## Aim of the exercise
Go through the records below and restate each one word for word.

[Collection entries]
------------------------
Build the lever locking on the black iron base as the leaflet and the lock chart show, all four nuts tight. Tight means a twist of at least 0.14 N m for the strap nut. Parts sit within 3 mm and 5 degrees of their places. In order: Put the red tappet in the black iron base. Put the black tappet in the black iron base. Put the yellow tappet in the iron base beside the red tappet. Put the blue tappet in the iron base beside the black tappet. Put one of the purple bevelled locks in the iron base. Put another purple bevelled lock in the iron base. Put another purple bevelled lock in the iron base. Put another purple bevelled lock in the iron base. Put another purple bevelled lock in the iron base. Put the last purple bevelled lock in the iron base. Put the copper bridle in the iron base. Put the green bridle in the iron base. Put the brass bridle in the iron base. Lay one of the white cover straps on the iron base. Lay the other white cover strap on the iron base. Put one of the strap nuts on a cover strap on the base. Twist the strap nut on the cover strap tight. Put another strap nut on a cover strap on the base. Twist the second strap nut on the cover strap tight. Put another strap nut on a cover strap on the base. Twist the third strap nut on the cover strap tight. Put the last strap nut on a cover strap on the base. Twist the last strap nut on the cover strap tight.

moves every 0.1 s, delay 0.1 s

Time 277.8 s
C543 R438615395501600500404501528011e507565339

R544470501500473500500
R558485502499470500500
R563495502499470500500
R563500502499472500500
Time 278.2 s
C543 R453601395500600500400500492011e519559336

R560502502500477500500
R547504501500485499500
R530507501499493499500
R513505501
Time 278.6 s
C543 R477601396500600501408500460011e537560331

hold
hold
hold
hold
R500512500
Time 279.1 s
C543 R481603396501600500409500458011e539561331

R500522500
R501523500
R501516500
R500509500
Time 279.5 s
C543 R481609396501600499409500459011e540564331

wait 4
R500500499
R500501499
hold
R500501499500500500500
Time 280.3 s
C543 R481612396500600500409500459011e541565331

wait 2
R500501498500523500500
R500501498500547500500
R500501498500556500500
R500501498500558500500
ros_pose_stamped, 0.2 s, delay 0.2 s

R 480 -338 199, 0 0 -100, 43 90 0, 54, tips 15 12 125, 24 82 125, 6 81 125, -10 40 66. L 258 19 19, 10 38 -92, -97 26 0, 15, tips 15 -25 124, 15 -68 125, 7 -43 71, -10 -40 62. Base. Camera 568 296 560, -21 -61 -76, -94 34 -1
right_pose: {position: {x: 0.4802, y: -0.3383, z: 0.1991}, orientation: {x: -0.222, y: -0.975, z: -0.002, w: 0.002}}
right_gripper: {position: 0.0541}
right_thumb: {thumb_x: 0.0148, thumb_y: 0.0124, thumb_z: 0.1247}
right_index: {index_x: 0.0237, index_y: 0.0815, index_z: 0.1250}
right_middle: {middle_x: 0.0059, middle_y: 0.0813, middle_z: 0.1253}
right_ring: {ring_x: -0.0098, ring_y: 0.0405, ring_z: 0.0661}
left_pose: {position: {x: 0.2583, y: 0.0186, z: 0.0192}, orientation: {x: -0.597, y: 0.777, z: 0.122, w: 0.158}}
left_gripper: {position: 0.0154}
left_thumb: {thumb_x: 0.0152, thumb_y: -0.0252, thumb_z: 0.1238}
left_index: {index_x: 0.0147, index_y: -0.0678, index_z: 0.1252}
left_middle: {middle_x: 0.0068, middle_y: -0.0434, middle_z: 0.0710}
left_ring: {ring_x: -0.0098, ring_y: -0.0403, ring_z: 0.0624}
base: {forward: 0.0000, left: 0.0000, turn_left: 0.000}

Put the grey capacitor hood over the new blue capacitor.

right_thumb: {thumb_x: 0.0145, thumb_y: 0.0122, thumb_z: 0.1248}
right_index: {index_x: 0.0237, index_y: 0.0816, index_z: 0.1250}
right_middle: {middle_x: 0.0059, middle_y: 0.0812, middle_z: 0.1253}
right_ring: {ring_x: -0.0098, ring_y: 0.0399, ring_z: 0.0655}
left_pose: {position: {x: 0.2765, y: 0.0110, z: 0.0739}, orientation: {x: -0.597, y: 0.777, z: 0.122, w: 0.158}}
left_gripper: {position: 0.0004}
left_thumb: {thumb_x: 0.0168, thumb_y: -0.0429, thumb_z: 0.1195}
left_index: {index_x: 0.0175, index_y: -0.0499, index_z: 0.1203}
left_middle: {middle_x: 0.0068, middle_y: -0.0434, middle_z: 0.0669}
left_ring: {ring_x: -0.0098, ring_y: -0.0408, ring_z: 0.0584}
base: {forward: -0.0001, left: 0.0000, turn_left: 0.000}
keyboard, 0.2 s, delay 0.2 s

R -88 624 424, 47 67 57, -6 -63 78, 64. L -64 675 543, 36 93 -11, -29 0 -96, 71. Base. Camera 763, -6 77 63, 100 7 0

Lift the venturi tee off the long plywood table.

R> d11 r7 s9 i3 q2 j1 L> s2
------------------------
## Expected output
Build the lever locking on the black iron base as the leaflet and the lock chart show, all four nuts tight. Tight means a twist of at least 0.14 N m for the strap nut. Parts sit within 3 mm and 5 degrees of their places. In order: Put the red tappet in the black iron base. Put the black tappet in the black iron base. Put the yellow tappet in the iron base beside the red tappet. Put the blue tappet in the iron base beside the black tappet. Put one of the purple bevelled locks in the iron base. Put another purple bevelled lock in the iron base. Put another purple bevelled lock in the iron base. Put another purple bevelled lock in the iron base. Put another purple bevelled lock in the iron base. Put the last purple bevelled lock in the iron base. Put the copper bridle in the iron base. Put the green bridle in the iron base. Put the brass bridle in the iron base. Lay one of the white cover straps on the iron base. Lay the other white cover strap on the iron base. Put one of the strap nuts on a cover strap on the base. Twist the strap nut on the cover strap tight. Put another strap nut on a cover strap on the base. Twist the second strap nut on the cover strap tight. Put another strap nut on a cover strap on the base. Twist the third strap nut on the cover strap tight. Put the last strap nut on a cover strap on the base. Twist the last strap nut on the cover strap tight.

moves every 0.1 s, delay 0.1 s

Time 277.8 s
C543 R438615395501600500404501528011e507565339

R544470501500473500500
R558485502499470500500
R563495502499470500500
R563500502499472500500
Time 278.2 s
C543 R453601395500600500400500492011e519559336

R560502502500477500500
R547504501500485499500
R530507501499493499500
R513505501
Time 278.6 s
C543 R477601396500600501408500460011e537560331

hold
hold
hold
hold
R500512500
Time 279.1 s
C543 R481603396501600500409500458011e539561331

R500522500
R501523500
R501516500
R500509500
Time 279.5 s
C543 R481609396501600499409500459011e540564331

wait 4
R500500499
R500501499
hold
R500501499500500500500
Time 280.3 s
C543 R481612396500600500409500459011e541565331

wait 2
R500501498500523500500
R500501498500547500500
R500501498500556500500
R500501498500558500500
ros_pose_stamped, 0.2 s, delay 0.2 s

R 480 -338 199, 0 0 -100, 43 90 0, 54, tips 15 12 125, 24 82 125, 6 81 125, -10 40 66. L 258 19 19, 10 38 -92, -97 26 0, 15, tips 15 -25 124, 15 -68 125, 7 -43 71, -10 -40 62. Base. Camera 568 296 560, -21 -61 -76, -94 34 -1
right_pose: {position: {x: 0.4802, y: -0.3383, z: 0.1991}, orientation: {x: -0.222, y: -0.975, z: -0.002, w: 0.002}}
right_gripper: {position: 0.0541}
right_thumb: {thumb_x: 0.0148, thumb_y: 0.0124, thumb_z: 0.1247}
right_index: {index_x: 0.0237, index_y: 0.0815, index_z: 0.1250}
right_middle: {middle_x: 0.0059, middle_y: 0.0813, middle_z: 0.1253}
right_ring: {ring_x: -0.0098, ring_y: 0.0405, ring_z: 0.0661}
left_pose: {position: {x: 0.2583, y: 0.0186, z: 0.0192}, orientation: {x: -0.597, y: 0.777, z: 0.122, w: 0.158}}
left_gripper: {position: 0.0154}
left_thumb: {thumb_x: 0.0152, thumb_y: -0.0252, thumb_z: 0.1238}
left_index: {index_x: 0.0147, index_y: -0.0678, index_z: 0.1252}
left_middle: {middle_x: 0.0068, middle_y: -0.0434, middle_z: 0.0710}
left_ring: {ring_x: -0.0098, ring_y: -0.0403, ring_z: 0.0624}
base: {forward: 0.0000, left: 0.0000, turn_left: 0.000}

Put the grey capacitor hood over the new blue capacitor.

right_thumb: {thumb_x: 0.0145, thumb_y: 0.0122, thumb_z: 0.1248}
right_index: {index_x: 0.0237, index_y: 0.0816, index_z: 0.1250}
right_middle: {middle_x: 0.0059, middle_y: 0.0812, middle_z: 0.1253}
right_ring: {ring_x: -0.0098, ring_y: 0.0399, ring_z: 0.0655}
left_pose: {position: {x: 0.2765, y: 0.0110, z: 0.0739}, orientation: {x: -0.597, y: 0.777, z: 0.122, w: 0.158}}
left_gripper: {position: 0.0004}
left_thumb: {thumb_x: 0.0168, thumb_y: -0.0429, thumb_z: 0.1195}
left_index: {index_x: 0.0175, index_y: -0.0499, index_z: 0.1203}
left_middle: {middle_x: 0.0068, middle_y: -0.0434, middle_z: 0.0669}
left_ring: {ring_x: -0.0098, ring_y: -0.0408, ring_z: 0.0584}
base: {forward: -0.0001, left: 0.0000, turn_left: 0.000}
keyboard, 0.2 s, delay 0.2 s

R -88 624 424, 47 67 57, -6 -63 78, 64. L -64 675 543, 36 93 -11, -29 0 -96, 71. Base. Camera 763, -6 77 63, 100 7 0

Lift the venturi tee off the long plywood table.

R> d11 r7 s9 i3 q2 j1 L> s2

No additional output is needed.